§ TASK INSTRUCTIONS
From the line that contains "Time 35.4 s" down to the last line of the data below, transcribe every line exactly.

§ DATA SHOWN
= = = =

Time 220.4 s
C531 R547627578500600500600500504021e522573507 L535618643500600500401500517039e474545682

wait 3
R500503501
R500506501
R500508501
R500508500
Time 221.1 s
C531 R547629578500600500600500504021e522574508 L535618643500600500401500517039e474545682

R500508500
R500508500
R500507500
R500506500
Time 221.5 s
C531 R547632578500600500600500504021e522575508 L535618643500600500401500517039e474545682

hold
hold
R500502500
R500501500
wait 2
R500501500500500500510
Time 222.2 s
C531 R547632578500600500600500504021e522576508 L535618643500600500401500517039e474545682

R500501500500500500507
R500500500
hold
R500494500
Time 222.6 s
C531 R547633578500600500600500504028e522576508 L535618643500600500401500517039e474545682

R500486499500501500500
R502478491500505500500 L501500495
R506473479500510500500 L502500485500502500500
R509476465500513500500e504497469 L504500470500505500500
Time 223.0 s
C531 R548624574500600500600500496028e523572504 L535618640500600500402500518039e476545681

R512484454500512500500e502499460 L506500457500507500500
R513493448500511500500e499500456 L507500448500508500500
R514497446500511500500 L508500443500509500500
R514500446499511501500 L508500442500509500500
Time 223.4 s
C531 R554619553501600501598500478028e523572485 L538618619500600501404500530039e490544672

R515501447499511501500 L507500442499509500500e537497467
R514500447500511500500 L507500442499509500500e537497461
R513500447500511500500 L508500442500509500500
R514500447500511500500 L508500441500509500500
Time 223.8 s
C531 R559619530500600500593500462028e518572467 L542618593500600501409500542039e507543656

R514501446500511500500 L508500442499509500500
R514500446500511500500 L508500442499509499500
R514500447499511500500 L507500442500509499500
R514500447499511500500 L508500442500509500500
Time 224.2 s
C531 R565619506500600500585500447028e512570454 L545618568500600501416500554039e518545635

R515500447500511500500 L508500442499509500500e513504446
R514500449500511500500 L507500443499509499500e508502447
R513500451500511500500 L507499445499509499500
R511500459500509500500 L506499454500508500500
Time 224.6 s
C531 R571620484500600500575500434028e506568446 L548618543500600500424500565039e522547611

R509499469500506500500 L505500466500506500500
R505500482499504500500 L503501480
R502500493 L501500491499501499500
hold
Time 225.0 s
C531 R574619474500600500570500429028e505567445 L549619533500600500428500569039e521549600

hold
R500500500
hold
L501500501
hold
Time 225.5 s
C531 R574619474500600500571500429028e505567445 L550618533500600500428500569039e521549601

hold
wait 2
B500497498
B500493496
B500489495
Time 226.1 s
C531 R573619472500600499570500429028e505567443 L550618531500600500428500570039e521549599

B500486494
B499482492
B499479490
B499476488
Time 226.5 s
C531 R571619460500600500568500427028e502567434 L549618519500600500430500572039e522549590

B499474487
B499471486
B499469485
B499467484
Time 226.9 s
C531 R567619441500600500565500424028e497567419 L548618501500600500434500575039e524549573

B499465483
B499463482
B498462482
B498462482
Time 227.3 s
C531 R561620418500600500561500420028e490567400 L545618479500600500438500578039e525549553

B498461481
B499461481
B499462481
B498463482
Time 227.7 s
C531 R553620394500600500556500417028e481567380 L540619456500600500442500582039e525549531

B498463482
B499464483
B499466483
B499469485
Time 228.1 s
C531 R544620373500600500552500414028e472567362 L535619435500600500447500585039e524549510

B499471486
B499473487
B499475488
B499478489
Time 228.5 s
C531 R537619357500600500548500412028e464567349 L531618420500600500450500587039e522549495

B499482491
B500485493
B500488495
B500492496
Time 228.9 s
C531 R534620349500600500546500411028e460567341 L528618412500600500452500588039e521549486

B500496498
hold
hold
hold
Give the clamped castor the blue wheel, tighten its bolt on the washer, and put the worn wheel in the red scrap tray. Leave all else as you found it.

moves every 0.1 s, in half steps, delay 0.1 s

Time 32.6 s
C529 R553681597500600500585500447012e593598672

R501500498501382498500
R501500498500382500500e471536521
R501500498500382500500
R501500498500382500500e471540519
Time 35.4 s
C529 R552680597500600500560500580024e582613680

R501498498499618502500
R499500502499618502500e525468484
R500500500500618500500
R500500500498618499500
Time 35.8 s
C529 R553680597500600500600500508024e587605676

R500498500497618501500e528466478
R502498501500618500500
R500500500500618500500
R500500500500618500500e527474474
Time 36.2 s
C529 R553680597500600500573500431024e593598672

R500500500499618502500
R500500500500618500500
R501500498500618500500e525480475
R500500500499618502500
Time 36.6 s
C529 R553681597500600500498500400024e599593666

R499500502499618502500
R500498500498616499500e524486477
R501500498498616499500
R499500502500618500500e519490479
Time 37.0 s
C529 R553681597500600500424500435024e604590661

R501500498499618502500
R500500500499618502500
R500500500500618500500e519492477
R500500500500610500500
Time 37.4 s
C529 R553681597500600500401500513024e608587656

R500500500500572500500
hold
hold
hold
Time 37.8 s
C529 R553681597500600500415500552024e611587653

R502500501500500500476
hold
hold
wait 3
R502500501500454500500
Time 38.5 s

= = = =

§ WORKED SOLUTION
Time 35.4 s
C529 R552680597500600500560500580024e582613680

R501498498499618502500
R499500502499618502500e525468484
R500500500500618500500
R500500500498618499500
Time 35.8 s
C529 R553680597500600500600500508024e587605676

R500498500497618501500e528466478
R502498501500618500500
R500500500500618500500
R500500500500618500500e527474474
Time 36.2 s
C529 R553680597500600500573500431024e593598672

R500500500499618502500
R500500500500618500500
R501500498500618500500e525480475
R500500500499618502500
Time 36.6 s
C529 R553681597500600500498500400024e599593666

R499500502499618502500
R500498500498616499500e524486477
R501500498498616499500
R499500502500618500500e519490479
Time 37.0 s
C529 R553681597500600500424500435024e604590661

R501500498499618502500
R500500500499618502500
R500500500500618500500e519492477
R500500500500610500500
Time 37.4 s
C529 R553681597500600500401500513024e608587656

R500500500500572500500
hold
hold
hold
Time 37.8 s
C529 R553681597500600500415500552024e611587653

R502500501500500500476
hold
hold
wait 3
R502500501500454500500
Time 38.5 s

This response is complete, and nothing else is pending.